Oh Chan, you are in my thoughts and prayers. Maggie Moo’s is on me whenever you want it.
Just know, even though I’m hundreds of miles away, I’m holding you close in my heart and thoughts. It’s so hard to know exactly what to say during these sad days.
Yell, if you need anything!
Your family is in my thoughts. Poor Shadow – it will be an adjustment. Take care!

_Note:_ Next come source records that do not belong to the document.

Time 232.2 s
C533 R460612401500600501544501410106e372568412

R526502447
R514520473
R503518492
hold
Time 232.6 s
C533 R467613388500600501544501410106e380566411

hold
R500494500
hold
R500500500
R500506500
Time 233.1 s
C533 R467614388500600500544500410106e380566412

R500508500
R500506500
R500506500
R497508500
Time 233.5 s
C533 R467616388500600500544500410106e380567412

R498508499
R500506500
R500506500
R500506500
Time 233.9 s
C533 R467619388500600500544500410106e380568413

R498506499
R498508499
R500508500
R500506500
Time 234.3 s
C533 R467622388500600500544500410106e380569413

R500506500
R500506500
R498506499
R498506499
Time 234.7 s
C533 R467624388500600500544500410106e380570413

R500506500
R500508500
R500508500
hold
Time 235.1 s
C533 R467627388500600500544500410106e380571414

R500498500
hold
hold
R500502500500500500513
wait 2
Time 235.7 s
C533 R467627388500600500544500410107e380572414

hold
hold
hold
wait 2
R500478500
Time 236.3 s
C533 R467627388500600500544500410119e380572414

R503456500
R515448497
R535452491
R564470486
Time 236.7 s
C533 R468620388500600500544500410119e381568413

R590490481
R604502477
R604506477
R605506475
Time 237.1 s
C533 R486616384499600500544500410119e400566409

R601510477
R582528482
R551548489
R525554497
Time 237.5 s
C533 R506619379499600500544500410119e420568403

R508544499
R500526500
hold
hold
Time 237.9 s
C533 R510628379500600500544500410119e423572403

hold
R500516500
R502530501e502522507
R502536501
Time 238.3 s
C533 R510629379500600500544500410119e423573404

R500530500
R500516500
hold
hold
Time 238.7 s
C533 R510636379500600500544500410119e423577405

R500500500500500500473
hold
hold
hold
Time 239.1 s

Oh, Chan. I’m blinking away tears as I type this. I’m so glad that you have such a strong family (and extended family) around you during this tough time. I’m sending virtual hugs to you and the Knight, and lots of kisses to poor Shadow. I wondered about him, and am glad to know that the transition won’t be as drastic for him as it is for some pets when they lose their human. It makes me love Pop all the more!
I’m glad Shadow has a place to live and will still be able to join you at work sometimes. It’s nice that you had so many family members and friends around. Sending hugs your way!!
It’s okay Chan, words are not necessary. Silence is golden.
many, many warm hugs
Great post… amazing stories of friendships that last a lifetime and extended family.
I got that same little WordPress surprise today when I tried to post pictures of the hail that interrupted the post I was writing yesterday. Like you said, it didn’t take up much room on their toolbar, so why couldn’t they leave it alone?
Also see that I judged correctly in the last paragraph of what I posted today. I hadn’t read your post first. Hope you’re doing okay today.
You’re in my thoughts and prayers…
Smart man that Pop… planning ahead for Shadow… what a loving dad he was to her.. and I’m glad her transition is going well.. can’t be easy for her…
Hugs to all of you!
I’m so glad Shadow is taken care of, poor baby, give Shadow lots of pets from us out here.
Because I know the “normal” thing ha-ha…you are all in thoughts & prayers. Take a day at a time and enjoy the ones that are left!
Give all them furballs lots of love! 🙂
Chan, let me send you quickly some more power and hugs. And once you are ready and in need of a little distraction let me know and I am there with an artistic break.
I can’t wait to learn more about Pop and how he has touched all of your lives.
Much love and hugs to all of you. I know how much it helps.
I am so sorry Chan.
My heart goes out to you and yours and to Shadow!